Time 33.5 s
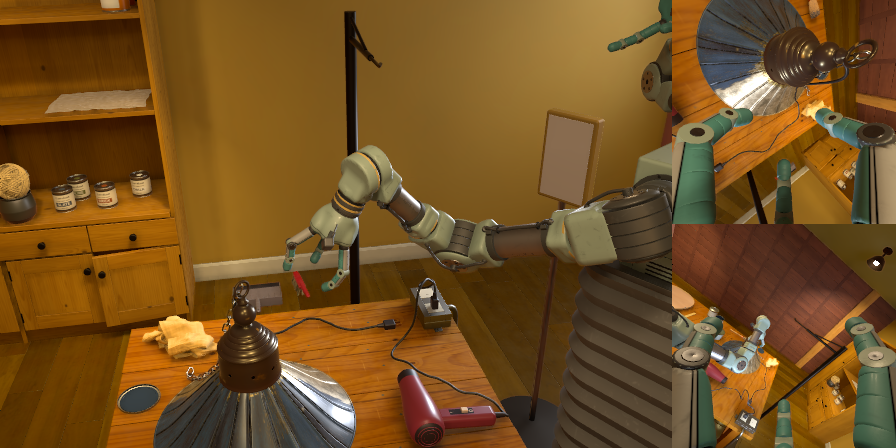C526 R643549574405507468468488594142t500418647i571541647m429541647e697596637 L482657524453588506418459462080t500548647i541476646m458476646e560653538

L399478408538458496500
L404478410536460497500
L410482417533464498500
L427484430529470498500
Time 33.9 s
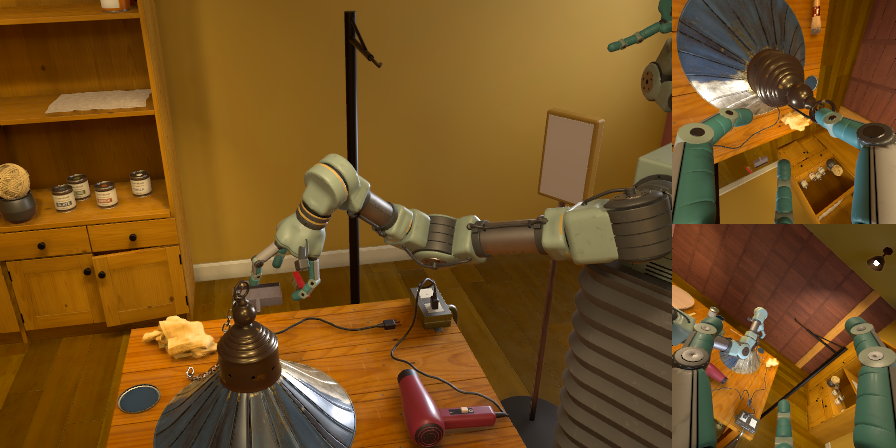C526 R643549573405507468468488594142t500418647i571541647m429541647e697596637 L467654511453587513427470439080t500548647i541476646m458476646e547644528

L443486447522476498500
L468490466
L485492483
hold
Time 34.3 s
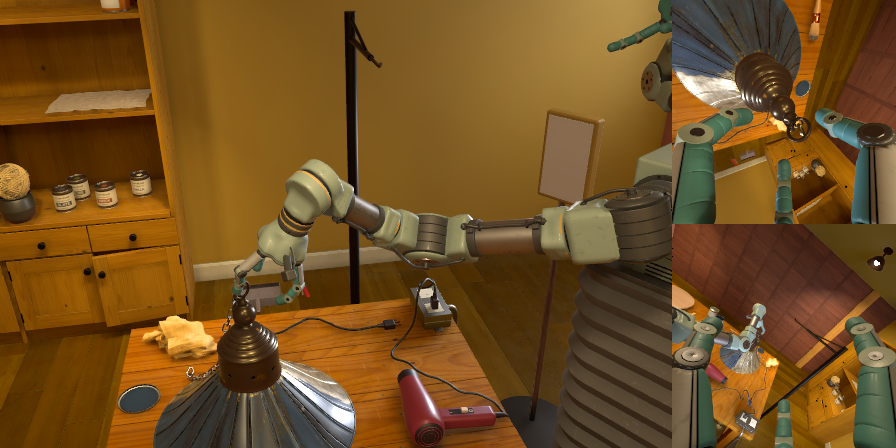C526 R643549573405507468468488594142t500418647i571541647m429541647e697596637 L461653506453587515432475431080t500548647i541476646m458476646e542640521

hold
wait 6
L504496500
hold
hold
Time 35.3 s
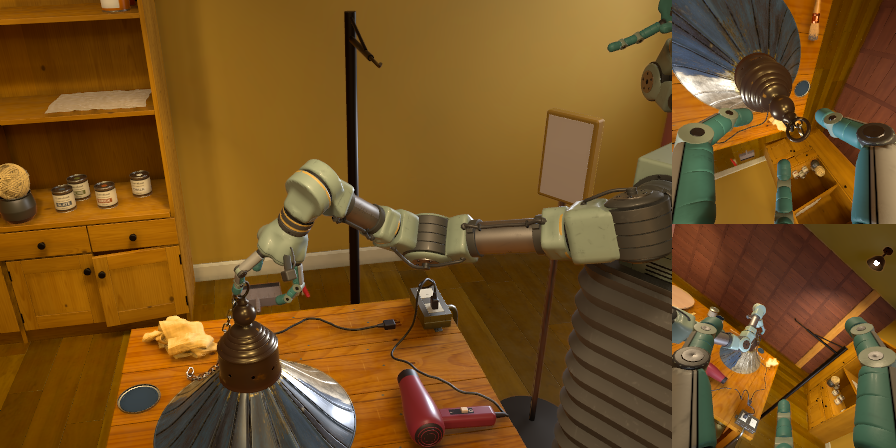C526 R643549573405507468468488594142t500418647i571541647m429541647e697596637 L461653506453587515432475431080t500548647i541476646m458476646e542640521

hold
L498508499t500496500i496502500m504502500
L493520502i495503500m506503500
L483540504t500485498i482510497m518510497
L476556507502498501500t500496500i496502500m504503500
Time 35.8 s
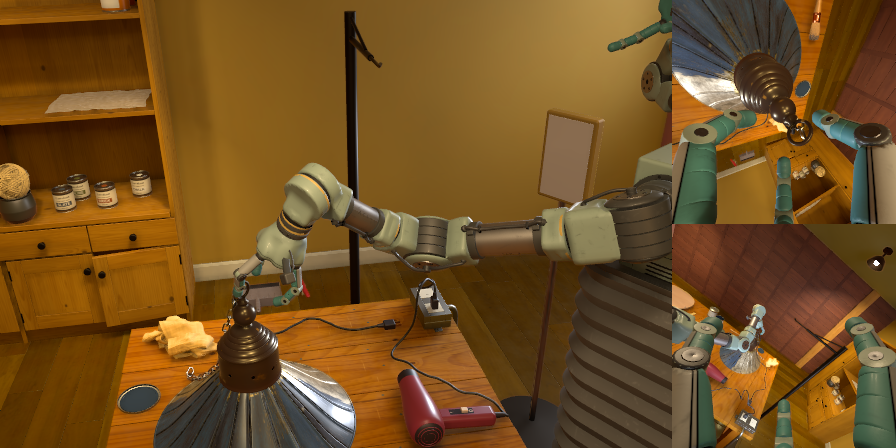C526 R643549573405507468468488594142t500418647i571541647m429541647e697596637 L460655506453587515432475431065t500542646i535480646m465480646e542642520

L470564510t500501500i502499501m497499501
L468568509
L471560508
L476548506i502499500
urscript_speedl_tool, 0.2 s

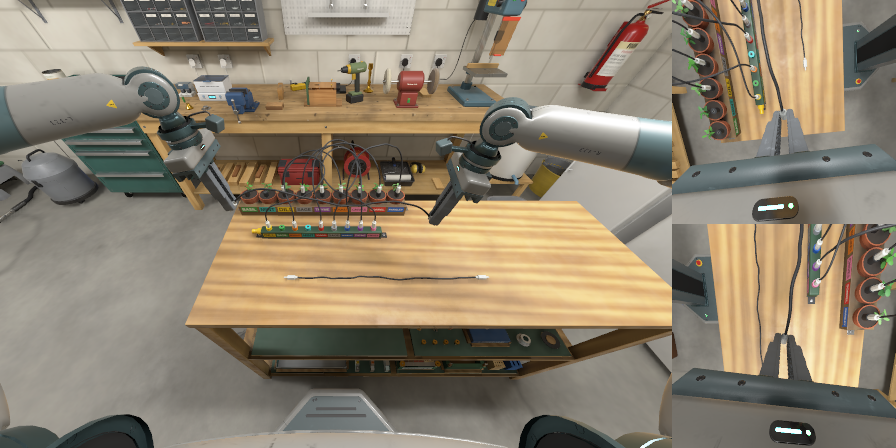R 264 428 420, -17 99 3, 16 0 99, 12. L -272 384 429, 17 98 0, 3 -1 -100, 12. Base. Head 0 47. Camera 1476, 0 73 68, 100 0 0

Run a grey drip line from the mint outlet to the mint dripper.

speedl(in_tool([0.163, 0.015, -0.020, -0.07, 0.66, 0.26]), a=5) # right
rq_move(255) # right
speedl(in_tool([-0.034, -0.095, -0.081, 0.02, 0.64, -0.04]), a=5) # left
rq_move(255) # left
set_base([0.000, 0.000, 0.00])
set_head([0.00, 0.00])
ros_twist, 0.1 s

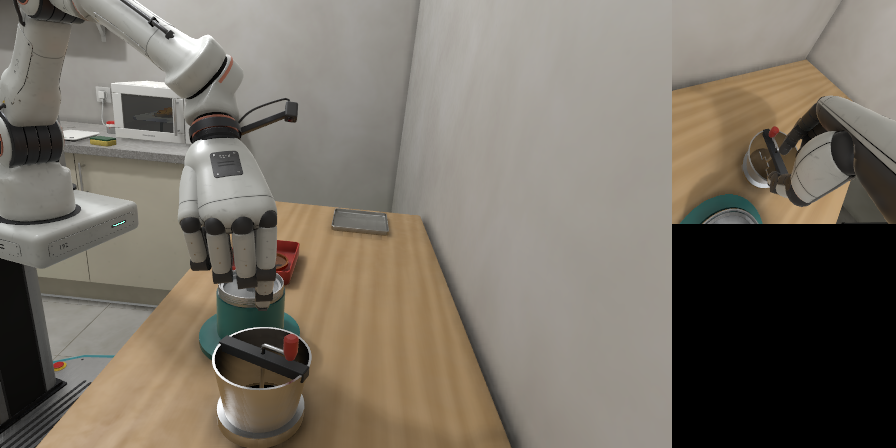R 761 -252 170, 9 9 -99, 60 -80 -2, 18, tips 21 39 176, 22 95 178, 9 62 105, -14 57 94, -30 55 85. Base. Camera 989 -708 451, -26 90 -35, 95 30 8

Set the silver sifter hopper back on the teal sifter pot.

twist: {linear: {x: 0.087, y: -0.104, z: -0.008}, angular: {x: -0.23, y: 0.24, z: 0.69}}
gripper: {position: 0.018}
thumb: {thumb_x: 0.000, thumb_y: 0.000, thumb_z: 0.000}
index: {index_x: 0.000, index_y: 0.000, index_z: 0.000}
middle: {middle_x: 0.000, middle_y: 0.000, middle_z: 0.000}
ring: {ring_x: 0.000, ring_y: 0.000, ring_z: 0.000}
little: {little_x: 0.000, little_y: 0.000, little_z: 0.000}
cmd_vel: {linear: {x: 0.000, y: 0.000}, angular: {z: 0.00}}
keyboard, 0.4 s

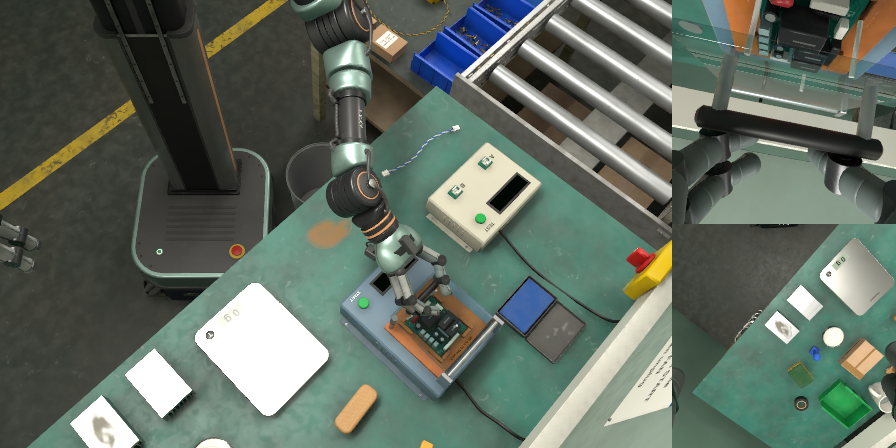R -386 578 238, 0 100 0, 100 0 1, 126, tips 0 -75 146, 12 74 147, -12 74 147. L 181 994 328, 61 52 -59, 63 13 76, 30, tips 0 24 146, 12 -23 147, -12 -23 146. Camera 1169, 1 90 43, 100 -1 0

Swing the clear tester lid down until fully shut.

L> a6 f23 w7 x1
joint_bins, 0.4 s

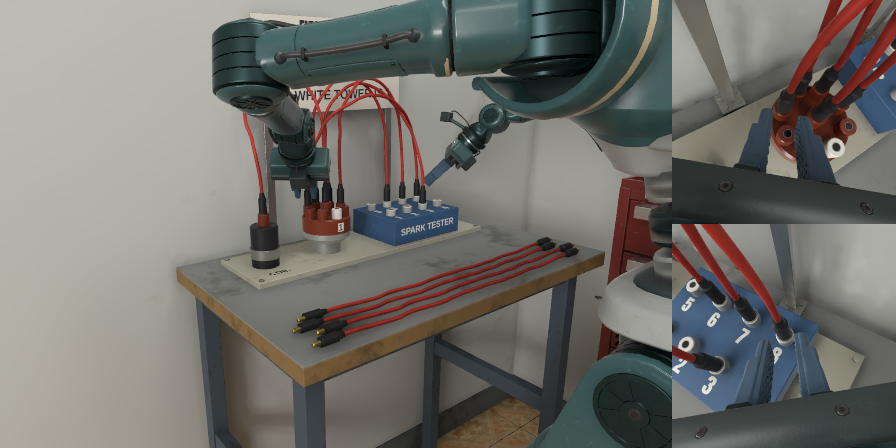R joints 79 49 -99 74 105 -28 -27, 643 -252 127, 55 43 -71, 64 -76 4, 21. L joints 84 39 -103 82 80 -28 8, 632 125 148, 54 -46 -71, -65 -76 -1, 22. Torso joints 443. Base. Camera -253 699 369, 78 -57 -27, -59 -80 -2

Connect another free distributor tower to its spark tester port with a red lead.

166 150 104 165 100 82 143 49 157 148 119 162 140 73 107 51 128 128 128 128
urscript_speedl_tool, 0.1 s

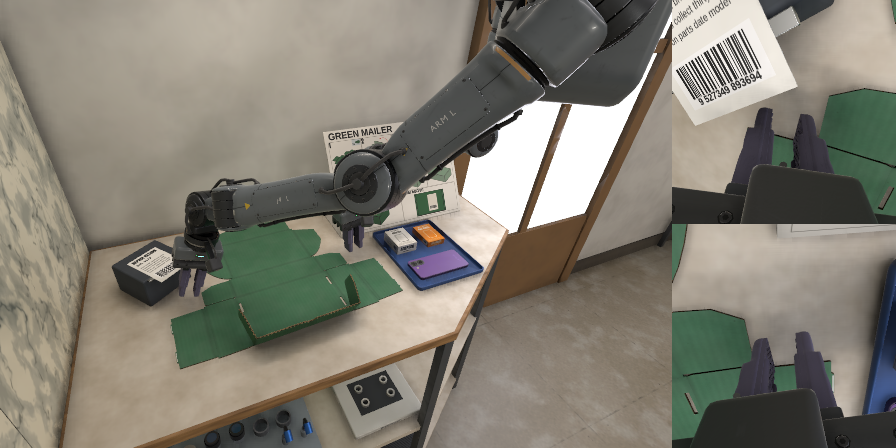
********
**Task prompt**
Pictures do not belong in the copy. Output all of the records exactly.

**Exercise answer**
Time 33.5 s
C526 R643549574405507468468488594142t500418647i571541647m429541647e697596637 L482657524453588506418459462080t500548647i541476646m458476646e560653538

L399478408538458496500
L404478410536460497500
L410482417533464498500
L427484430529470498500
Time 33.9 s
C526 R643549573405507468468488594142t500418647i571541647m429541647e697596637 L467654511453587513427470439080t500548647i541476646m458476646e547644528

L443486447522476498500
L468490466
L485492483
hold
Time 34.3 s
C526 R643549573405507468468488594142t500418647i571541647m429541647e697596637 L461653506453587515432475431080t500548647i541476646m458476646e542640521

hold
wait 6
L504496500
hold
hold
Time 35.3 s
C526 R643549573405507468468488594142t500418647i571541647m429541647e697596637 L461653506453587515432475431080t500548647i541476646m458476646e542640521

hold
L498508499t500496500i496502500m504502500
L493520502i495503500m506503500
L483540504t500485498i482510497m518510497
L476556507502498501500t500496500i496502500m504503500
Time 35.8 s
C526 R643549573405507468468488594142t500418647i571541647m429541647e697596637 L460655506453587515432475431065t500542646i535480646m465480646e542642520

L470564510t500501500i502499501m497499501
L468568509
L471560508
L476548506i502499500
urscript_speedl_tool, 0.2 s

R 264 428 420, -17 99 3, 16 0 99, 12. L -272 384 429, 17 98 0, 3 -1 -100, 12. Base. Head 0 47. Camera 1476, 0 73 68, 100 0 0

Run a grey drip line from the mint outlet to the mint dripper.

speedl(in_tool([0.163, 0.015, -0.020, -0.07, 0.66, 0.26]), a=5) # right
rq_move(255) # right
speedl(in_tool([-0.034, -0.095, -0.081, 0.02, 0.64, -0.04]), a=5) # left
rq_move(255) # left
set_base([0.000, 0.000, 0.00])
set_head([0.00, 0.00])
ros_twist, 0.1 s

R 761 -252 170, 9 9 -99, 60 -80 -2, 18, tips 21 39 176, 22 95 178, 9 62 105, -14 57 94, -30 55 85. Base. Camera 989 -708 451, -26 90 -35, 95 30 8

Set the silver sifter hopper back on the teal sifter pot.

twist: {linear: {x: 0.087, y: -0.104, z: -0.008}, angular: {x: -0.23, y: 0.24, z: 0.69}}
gripper: {position: 0.018}
thumb: {thumb_x: 0.000, thumb_y: 0.000, thumb_z: 0.000}
index: {index_x: 0.000, index_y: 0.000, index_z: 0.000}
middle: {middle_x: 0.000, middle_y: 0.000, middle_z: 0.000}
ring: {ring_x: 0.000, ring_y: 0.000, ring_z: 0.000}
little: {little_x: 0.000, little_y: 0.000, little_z: 0.000}
cmd_vel: {linear: {x: 0.000, y: 0.000}, angular: {z: 0.00}}
keyboard, 0.4 s

R -386 578 238, 0 100 0, 100 0 1, 126, tips 0 -75 146, 12 74 147, -12 74 147. L 181 994 328, 61 52 -59, 63 13 76, 30, tips 0 24 146, 12 -23 147, -12 -23 146. Camera 1169, 1 90 43, 100 -1 0

Swing the clear tester lid down until fully shut.

L> a6 f23 w7 x1
joint_bins, 0.4 s

R joints 79 49 -99 74 105 -28 -27, 643 -252 127, 55 43 -71, 64 -76 4, 21. L joints 84 39 -103 82 80 -28 8, 632 125 148, 54 -46 -71, -65 -76 -1, 22. Torso joints 443. Base. Camera -253 699 369, 78 -57 -27, -59 -80 -2

Connect another free distributor tower to its spark tester port with a red lead.

166 150 104 165 100 82 143 49 157 148 119 162 140 73 107 51 128 128 128 128
urscript_speedl_tool, 0.1 s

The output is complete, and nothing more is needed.